Towards achieving a haemophilia-free mind
Authors: Hermans, C; Pierce, GF
Affiliations: Division of Haematology, Haemostasis and Thrombosis Unit, Saint-Luc University Hospital, Université catholique de Louvain (UCLouvain), Brussels, Belgium. World Federation of Hemophilia, Montreal, Canada.
Publication: Haemophilia; 2023 June
Abstract: Never in history has haemophilia research generated so many therapeutic innovations. Beyond the prevention of bleeding complications, these new treatment options should fundamentally change the lives of those who face this disease. Haemophilia is defined as a partial or complete deficiency of coagulation factor VIII (FVIII) or IX (FIX). These deficiencies are responsible for haemorrhagic manifestations with predilection for muscles and joints.

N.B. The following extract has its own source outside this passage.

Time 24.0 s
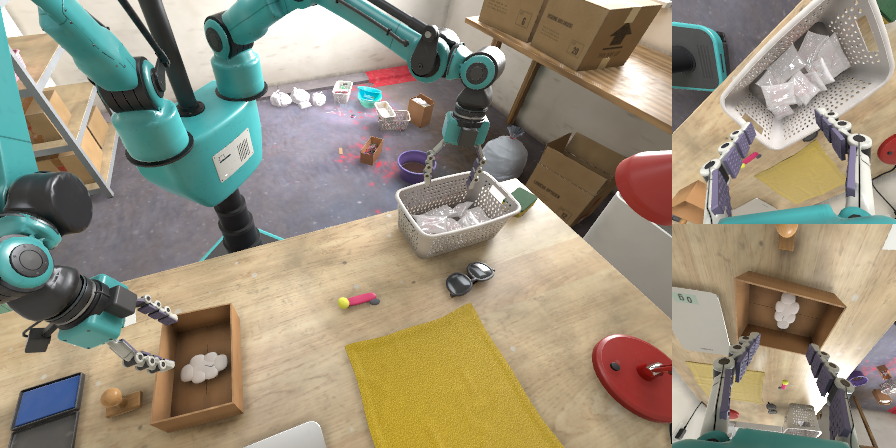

In patients with complete or near-complete deficiency, these haemorrhages occur spontaneously. Intra-articular bleeding episodes result in painful and disabling joint destruction. With minimal or no treatment, morbidity and mortality are high. The classic treatment for haemophilia is the provision of intravenous FVIII or FIX replacement therapy. The aim is to permanently maintain a minimum amount of FVIII or FIX in the blood, thus preventing spontaneous bleeding complications. The standard half-life of these clotting factors, the need to administer them intravenously on a recurrent basis and their immunogenicity are all obstacles and constraints associated with replacement therapy. Subclinical bleeding at low trough levels has been underappreciated despite conclusive evidence published in the Joint Outcome Study in 2007.